House to Take Up Anti-Consumer Class Action Bill on Wednesday

Legislation a Priority of Insurance, Tobacco, Drug and Auto Industries

WASHINGTON, D.C. ? Legislation to be considered Wednesday by the U.S. House of Representatives would make it harder for consumers to hold corporate wrongdoers accountable for inflated co-payments to HMOs, padded cell phone bills, mysterious credit card “surcharges,” fraudulent “late fees,” mortgage loan kickbacks, automobile defects, prescription drug safety problems and illnesses caused by tobacco.

The legislation (H.R. 2341), the so-called “Class Action Fairness Act,” is being pushed by the U.S. Chamber of Commerce, the National Association of Manufacturers, and the insurance, tobacco, auto and prescription drug industries. It is opposed by a coalition of consumer, environmental, health and labor groups including Public Citizen, the Consumer Federation of America, Clean Water Action, Earthjustice Legal Defense Fund, U.S. PIRG, Service Employees International Union, Communication Workers of America, the National Senior Citizens Law Center, the American Lung Association, the American Heart Association and the Campaign for Tobacco-Free Kids.

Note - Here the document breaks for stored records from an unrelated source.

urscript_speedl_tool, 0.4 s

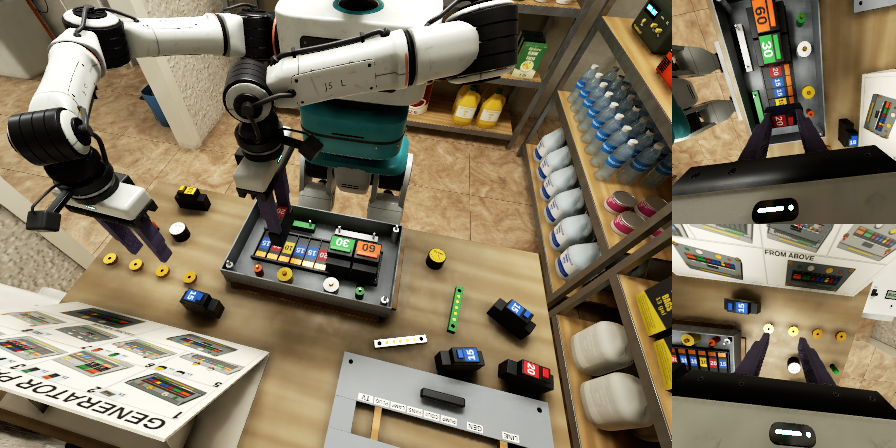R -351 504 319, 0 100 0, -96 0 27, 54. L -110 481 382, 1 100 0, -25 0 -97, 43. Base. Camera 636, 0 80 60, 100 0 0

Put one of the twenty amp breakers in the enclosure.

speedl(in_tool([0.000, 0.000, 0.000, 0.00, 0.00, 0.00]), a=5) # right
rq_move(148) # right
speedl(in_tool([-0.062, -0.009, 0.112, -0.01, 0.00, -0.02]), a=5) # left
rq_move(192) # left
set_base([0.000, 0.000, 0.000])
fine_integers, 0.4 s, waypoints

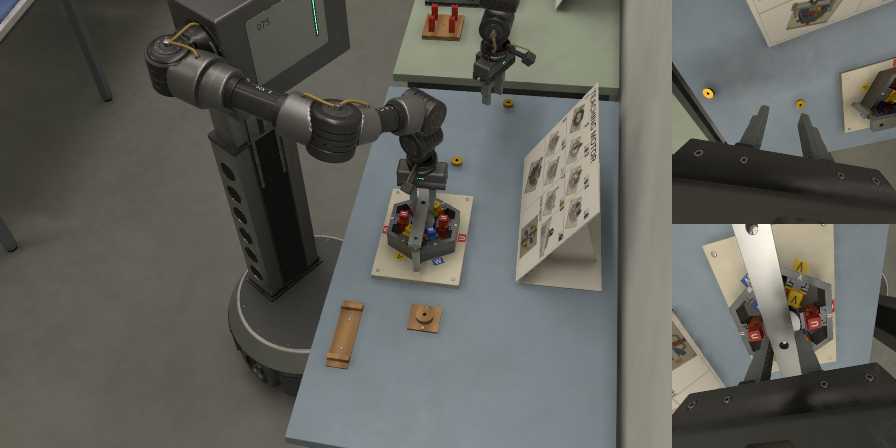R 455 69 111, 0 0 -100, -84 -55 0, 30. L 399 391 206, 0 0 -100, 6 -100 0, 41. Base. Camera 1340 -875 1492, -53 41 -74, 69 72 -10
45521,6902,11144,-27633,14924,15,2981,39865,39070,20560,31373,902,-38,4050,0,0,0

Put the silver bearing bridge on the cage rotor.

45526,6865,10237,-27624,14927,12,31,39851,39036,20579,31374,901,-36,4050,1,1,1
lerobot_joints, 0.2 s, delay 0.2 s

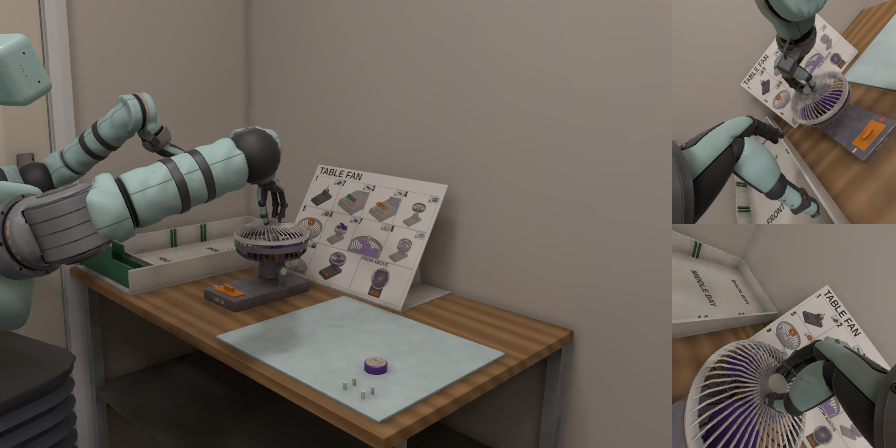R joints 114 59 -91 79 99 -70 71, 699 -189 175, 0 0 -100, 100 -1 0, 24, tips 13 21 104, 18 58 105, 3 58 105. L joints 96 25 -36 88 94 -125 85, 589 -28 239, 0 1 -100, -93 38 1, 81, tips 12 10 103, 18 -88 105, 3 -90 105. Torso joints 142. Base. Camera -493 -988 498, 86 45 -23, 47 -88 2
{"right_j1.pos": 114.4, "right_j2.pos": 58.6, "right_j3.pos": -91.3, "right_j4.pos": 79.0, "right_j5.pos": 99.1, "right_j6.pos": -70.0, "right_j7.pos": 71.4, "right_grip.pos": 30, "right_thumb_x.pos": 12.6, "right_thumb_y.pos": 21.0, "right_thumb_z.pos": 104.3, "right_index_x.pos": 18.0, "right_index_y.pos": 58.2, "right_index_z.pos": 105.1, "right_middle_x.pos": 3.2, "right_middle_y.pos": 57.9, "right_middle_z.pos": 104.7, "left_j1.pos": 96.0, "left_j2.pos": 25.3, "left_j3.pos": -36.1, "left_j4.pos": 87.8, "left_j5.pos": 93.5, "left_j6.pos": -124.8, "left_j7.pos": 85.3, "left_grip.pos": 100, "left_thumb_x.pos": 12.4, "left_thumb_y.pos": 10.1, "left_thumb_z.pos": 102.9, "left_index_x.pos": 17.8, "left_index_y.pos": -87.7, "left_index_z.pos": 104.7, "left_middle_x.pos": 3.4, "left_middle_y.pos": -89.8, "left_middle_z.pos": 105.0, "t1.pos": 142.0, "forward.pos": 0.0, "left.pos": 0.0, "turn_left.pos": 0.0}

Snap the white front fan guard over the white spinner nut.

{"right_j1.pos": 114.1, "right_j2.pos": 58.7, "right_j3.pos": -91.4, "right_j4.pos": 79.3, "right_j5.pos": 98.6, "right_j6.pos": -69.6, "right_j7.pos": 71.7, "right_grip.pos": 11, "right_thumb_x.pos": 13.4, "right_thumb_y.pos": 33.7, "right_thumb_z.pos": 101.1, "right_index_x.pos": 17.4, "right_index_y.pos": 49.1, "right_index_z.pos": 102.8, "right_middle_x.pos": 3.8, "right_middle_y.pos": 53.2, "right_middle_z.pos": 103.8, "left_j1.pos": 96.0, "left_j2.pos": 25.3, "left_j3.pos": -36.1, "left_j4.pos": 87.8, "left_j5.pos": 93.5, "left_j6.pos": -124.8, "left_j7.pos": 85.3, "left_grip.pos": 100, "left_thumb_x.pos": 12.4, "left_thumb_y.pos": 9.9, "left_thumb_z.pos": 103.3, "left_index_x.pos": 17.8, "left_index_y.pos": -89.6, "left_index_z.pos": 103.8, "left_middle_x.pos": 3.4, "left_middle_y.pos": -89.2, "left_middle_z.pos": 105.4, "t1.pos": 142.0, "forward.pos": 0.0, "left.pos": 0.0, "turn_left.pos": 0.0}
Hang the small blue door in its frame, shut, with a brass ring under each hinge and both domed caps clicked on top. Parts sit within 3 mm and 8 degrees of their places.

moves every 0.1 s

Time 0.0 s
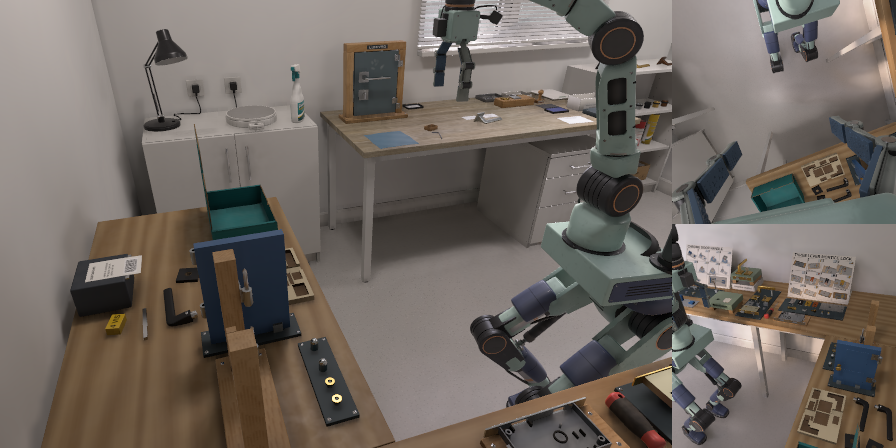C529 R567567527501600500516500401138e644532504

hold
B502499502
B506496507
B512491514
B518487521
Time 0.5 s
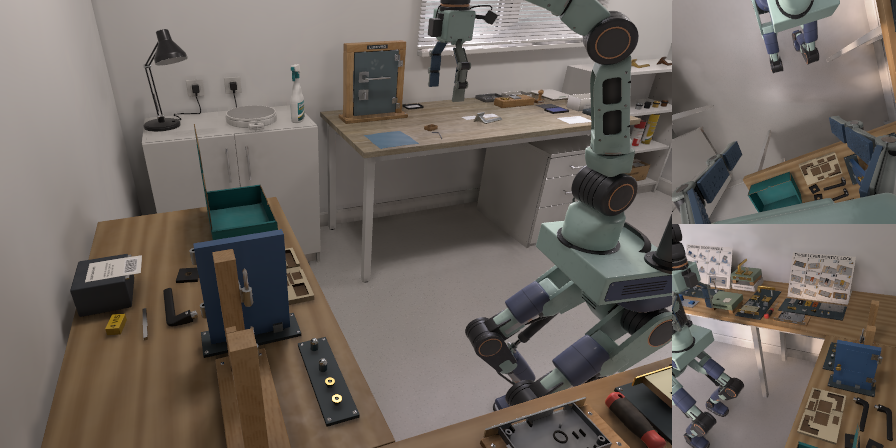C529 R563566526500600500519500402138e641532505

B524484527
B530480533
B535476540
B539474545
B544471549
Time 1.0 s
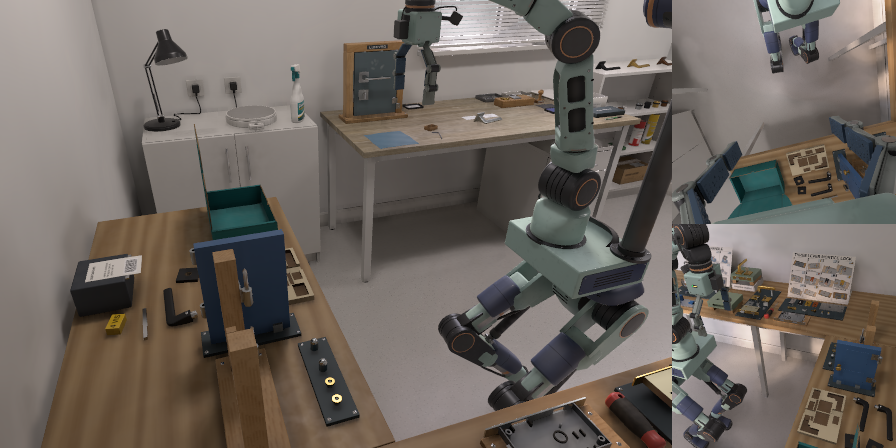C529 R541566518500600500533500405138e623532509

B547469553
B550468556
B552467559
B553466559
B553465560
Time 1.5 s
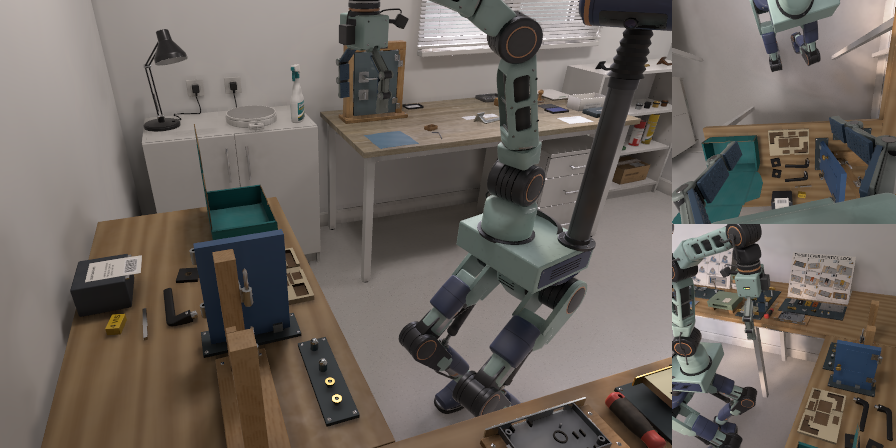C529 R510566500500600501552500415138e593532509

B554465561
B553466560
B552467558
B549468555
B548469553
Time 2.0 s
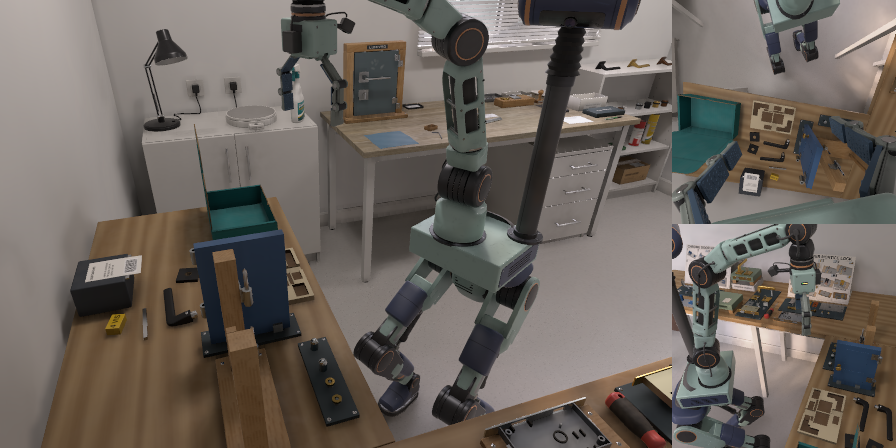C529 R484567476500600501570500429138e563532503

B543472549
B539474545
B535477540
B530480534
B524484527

The measure would give defendants   usually large corporations   the right to move class actions filed in state court to federal court, even though the basis for the case would still be state law. Two corporate class action lawyers recently wrote in Litigation how this hurts consumers: “As a general rule, defendants are better off in federal court . . . there is generally a greater body of federal law precedent favorable to defendants.” The groups opposed to the bill believe that corporate defendants should not have the power to choose the legal forum that they believe most benefits them. Moreover, state judges are much more familiar with the numerous laws that are the basis for state class actions, making them more likely than federal judges to feel comfortable interpreting state law in class action cases.

This legislation also will exacerbate the federal courts? current caseload crisis, delaying the resolution of all civil cases. That is why the Judicial Conference of the United States, chaired by Chief Justice William Rehnquist, opposes the legislation.

“Since the dawn of the consumer movement in the 1960s, perhaps consumers? most important tool has been the class action lawsuit,” said Joan Claybrook, president of Public Citizen. “That is why corporate wrongdoers are fighting hard to take away this right.”